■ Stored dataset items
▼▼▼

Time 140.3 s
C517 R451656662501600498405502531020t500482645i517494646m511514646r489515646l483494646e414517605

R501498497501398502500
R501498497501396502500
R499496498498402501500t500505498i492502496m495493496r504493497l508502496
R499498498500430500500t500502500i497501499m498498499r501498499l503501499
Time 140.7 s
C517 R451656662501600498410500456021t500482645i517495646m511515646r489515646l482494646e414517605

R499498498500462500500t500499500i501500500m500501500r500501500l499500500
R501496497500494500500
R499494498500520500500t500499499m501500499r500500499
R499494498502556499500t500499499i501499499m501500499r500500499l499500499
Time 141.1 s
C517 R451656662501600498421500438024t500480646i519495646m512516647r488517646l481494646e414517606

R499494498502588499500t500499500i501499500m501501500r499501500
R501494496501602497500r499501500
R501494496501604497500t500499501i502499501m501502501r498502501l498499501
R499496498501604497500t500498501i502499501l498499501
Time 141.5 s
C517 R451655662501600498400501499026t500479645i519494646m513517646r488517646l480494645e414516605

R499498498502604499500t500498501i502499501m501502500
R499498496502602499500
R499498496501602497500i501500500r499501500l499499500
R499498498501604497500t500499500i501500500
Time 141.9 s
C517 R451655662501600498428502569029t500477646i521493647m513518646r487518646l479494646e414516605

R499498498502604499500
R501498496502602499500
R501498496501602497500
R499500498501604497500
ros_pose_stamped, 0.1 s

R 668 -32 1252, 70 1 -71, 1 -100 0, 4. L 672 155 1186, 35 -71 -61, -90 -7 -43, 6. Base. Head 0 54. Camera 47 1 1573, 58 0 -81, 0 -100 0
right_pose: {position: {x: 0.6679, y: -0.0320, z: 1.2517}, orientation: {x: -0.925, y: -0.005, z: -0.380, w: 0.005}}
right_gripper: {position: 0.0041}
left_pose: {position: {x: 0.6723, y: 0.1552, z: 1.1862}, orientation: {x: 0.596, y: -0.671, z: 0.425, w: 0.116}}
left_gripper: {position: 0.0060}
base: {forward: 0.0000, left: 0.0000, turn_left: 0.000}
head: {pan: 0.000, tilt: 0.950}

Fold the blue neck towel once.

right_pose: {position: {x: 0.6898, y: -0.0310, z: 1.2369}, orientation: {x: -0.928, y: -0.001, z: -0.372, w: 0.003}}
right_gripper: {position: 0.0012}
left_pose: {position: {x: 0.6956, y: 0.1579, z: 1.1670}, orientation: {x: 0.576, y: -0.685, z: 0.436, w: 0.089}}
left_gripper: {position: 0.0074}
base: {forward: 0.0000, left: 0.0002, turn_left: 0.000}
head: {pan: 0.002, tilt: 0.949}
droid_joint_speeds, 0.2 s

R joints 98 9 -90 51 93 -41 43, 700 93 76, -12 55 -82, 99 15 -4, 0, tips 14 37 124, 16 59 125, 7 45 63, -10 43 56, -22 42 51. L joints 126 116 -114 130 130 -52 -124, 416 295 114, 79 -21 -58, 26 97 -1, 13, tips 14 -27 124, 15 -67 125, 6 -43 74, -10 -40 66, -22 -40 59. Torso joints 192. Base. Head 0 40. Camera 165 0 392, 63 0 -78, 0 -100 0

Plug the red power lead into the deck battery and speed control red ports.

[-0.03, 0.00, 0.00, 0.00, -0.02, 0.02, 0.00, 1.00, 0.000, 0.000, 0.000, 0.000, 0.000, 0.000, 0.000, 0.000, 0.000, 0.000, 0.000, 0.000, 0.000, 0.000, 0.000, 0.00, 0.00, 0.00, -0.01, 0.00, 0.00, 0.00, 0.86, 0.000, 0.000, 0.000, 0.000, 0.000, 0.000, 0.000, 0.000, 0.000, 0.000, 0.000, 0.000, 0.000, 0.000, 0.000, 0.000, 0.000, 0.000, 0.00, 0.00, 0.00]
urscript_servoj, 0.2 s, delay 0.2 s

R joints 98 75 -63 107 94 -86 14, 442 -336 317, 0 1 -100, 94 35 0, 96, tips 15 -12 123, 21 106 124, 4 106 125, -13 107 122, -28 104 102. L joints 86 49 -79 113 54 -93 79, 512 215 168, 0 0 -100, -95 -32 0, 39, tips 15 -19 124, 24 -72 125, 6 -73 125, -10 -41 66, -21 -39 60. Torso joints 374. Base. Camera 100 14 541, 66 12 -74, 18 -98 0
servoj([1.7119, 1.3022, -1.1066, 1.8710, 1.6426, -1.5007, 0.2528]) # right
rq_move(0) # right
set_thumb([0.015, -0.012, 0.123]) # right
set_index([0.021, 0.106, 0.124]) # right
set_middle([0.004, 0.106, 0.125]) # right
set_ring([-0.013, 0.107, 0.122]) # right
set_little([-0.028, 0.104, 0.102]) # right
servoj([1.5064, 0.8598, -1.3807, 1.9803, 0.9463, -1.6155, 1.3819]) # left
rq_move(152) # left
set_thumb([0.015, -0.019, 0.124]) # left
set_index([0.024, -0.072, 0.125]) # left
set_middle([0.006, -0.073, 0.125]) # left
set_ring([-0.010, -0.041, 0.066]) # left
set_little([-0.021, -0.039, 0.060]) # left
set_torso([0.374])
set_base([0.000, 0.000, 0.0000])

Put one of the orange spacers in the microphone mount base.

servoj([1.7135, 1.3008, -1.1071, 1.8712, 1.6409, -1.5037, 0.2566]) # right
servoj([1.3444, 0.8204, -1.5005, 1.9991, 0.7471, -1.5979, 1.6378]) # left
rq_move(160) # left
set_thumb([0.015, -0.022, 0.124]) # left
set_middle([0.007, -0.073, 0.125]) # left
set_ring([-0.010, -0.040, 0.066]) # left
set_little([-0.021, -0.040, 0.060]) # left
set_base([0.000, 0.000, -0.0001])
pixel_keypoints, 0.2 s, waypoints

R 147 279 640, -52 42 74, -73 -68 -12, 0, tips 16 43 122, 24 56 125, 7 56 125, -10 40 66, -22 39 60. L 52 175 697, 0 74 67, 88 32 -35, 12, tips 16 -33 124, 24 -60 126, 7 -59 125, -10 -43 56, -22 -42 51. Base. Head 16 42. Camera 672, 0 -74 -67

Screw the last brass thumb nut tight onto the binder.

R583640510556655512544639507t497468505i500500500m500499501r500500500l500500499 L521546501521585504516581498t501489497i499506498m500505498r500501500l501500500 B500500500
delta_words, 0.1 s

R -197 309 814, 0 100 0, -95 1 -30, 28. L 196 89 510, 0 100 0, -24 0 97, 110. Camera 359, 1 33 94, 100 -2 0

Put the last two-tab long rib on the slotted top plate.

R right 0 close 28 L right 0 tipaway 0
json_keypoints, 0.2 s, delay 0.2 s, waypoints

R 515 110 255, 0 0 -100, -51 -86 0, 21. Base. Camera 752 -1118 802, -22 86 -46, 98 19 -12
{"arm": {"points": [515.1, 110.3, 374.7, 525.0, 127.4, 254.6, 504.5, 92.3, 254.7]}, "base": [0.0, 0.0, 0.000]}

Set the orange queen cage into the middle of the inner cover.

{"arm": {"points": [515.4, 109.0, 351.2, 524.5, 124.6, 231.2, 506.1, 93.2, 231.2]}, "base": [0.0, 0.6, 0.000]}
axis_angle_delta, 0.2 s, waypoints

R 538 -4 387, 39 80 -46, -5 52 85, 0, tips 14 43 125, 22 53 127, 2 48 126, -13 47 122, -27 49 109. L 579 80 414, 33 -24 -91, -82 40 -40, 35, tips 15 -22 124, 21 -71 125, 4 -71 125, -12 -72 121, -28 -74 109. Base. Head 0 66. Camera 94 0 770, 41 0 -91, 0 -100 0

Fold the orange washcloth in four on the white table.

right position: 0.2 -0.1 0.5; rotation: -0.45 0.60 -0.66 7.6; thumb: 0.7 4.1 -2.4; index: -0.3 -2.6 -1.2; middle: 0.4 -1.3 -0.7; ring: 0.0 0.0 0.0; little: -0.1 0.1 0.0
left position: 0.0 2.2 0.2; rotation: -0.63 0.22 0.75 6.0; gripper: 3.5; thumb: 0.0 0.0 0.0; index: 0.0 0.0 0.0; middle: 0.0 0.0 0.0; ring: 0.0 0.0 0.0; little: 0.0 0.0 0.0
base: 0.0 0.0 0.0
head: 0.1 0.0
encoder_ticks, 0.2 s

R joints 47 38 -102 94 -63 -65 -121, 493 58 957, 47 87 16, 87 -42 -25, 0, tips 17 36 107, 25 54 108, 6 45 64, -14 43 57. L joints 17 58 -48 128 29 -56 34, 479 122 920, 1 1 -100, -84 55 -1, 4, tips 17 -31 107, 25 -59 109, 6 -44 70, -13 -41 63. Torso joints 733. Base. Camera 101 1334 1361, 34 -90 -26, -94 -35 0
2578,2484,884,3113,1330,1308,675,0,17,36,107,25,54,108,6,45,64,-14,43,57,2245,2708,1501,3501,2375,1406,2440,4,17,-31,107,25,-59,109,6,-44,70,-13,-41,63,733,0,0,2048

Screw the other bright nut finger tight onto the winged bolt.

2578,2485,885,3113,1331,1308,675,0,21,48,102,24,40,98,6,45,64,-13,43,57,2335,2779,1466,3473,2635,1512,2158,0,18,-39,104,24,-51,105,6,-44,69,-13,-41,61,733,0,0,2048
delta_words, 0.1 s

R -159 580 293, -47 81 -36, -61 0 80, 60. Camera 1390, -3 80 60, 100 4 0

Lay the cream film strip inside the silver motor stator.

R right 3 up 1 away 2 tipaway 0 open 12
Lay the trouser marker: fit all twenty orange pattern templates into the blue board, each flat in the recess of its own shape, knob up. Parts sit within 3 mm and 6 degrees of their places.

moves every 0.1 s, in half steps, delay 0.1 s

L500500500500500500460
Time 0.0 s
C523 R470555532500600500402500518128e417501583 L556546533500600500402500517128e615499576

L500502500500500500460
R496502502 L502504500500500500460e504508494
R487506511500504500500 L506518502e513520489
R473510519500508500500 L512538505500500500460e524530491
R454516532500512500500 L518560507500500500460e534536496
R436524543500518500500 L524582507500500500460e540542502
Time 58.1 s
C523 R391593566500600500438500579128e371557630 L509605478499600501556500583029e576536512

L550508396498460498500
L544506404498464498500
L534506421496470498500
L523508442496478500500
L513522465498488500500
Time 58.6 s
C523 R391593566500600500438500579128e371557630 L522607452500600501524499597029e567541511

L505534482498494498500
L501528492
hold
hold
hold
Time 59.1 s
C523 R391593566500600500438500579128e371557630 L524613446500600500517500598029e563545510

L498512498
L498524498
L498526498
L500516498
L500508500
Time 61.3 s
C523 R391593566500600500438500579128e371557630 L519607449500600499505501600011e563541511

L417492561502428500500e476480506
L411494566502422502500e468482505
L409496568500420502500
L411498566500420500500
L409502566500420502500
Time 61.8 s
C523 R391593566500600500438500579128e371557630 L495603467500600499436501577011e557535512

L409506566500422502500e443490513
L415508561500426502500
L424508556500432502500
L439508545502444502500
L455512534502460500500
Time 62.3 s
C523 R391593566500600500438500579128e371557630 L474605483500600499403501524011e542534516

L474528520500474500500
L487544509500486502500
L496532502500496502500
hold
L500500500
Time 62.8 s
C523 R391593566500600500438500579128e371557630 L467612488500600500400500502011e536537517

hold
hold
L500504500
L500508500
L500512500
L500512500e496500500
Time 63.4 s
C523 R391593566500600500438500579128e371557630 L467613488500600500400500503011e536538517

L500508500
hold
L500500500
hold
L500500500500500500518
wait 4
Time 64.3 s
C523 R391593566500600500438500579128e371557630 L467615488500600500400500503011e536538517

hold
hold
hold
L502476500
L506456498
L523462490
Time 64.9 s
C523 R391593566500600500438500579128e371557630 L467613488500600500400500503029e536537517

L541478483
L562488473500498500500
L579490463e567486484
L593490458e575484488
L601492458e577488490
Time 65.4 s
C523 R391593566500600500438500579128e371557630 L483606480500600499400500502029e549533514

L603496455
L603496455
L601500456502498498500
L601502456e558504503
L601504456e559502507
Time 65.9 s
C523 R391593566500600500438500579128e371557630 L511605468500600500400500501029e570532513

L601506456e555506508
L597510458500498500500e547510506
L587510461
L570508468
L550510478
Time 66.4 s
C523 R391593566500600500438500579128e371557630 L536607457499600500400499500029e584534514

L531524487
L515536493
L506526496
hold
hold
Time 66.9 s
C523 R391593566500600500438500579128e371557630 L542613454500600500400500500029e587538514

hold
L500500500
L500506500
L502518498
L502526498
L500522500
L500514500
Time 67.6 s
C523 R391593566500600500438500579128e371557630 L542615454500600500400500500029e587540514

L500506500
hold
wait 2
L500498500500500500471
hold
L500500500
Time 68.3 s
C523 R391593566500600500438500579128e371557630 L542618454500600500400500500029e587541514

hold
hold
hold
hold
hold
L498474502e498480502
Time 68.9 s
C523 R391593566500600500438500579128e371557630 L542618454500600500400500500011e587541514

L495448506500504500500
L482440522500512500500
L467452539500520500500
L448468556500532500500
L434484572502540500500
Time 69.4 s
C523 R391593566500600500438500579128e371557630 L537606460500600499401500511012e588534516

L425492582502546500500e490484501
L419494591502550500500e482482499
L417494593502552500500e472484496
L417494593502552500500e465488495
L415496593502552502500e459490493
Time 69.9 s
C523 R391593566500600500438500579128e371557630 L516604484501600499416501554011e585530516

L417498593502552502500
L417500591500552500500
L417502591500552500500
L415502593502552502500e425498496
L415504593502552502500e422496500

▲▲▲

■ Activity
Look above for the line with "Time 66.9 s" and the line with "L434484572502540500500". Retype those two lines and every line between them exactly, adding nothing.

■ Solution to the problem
Time 66.9 s
C523 R391593566500600500438500579128e371557630 L542613454500600500400500500029e587538514

hold
L500500500
L500506500
L502518498
L502526498
L500522500
L500514500
Time 67.6 s
C523 R391593566500600500438500579128e371557630 L542615454500600500400500500029e587540514

L500506500
hold
wait 2
L500498500500500500471
hold
L500500500
Time 68.3 s
C523 R391593566500600500438500579128e371557630 L542618454500600500400500500029e587541514

hold
hold
hold
hold
hold
L498474502e498480502
Time 68.9 s
C523 R391593566500600500438500579128e371557630 L542618454500600500400500500011e587541514

L495448506500504500500
L482440522500512500500
L467452539500520500500
L448468556500532500500
L434484572502540500500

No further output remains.